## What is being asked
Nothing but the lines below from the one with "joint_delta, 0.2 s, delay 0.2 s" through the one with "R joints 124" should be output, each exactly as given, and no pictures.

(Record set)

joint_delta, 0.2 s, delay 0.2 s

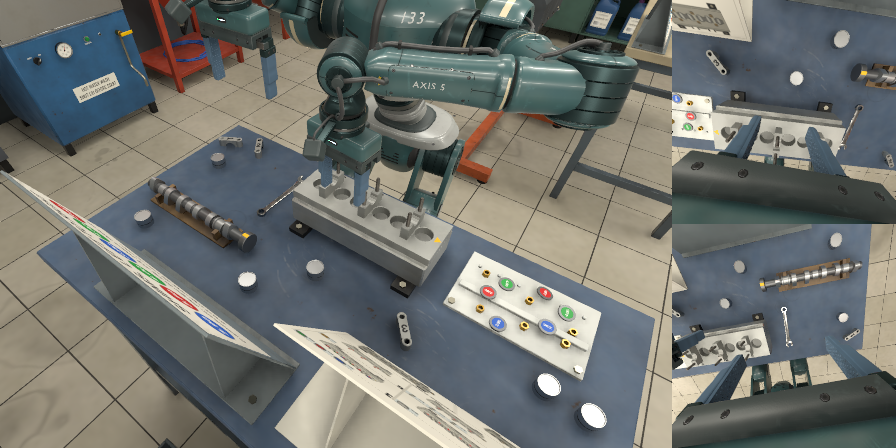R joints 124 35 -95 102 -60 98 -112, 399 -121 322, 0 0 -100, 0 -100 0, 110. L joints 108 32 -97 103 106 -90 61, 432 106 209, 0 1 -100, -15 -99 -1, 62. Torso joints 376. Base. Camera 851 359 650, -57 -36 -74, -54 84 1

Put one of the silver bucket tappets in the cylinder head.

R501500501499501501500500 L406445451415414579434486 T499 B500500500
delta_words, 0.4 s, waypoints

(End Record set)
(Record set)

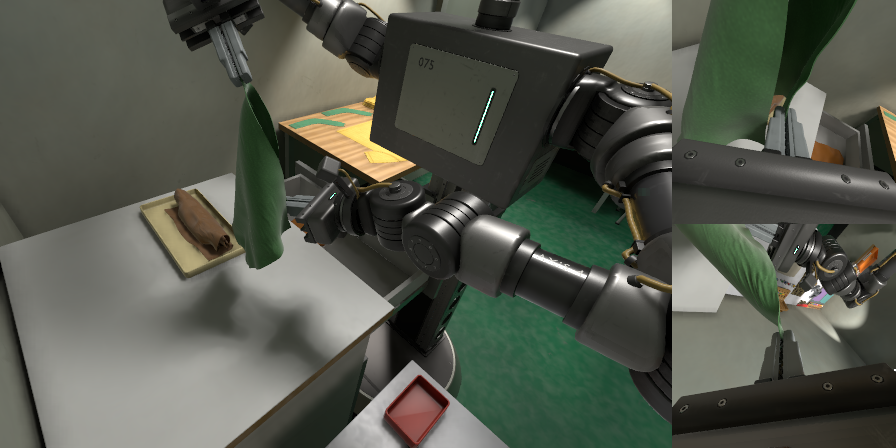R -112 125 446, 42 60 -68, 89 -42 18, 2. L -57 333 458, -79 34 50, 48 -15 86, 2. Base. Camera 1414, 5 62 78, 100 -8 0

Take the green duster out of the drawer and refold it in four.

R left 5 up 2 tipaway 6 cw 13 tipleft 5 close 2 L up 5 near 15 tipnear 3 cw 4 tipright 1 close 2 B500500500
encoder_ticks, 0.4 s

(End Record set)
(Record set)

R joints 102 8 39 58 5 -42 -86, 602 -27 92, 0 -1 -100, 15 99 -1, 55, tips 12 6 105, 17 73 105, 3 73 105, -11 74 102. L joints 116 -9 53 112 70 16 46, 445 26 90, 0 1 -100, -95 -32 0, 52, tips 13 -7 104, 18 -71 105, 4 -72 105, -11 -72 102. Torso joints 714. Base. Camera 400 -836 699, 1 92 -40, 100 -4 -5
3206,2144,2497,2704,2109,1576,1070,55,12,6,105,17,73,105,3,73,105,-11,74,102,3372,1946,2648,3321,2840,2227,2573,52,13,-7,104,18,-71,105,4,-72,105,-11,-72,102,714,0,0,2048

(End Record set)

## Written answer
joint_delta, 0.2 s, delay 0.2 s

R joints 124 35 -95 102 -60 98 -112, 399 -121 322, 0 0 -100, 0 -100 0, 110. L joints 108 32 -97 103 106 -90 61, 432 106 209, 0 1 -100, -15 -99 -1, 62. Torso joints 376. Base. Camera 851 359 650, -57 -36 -74, -54 84 1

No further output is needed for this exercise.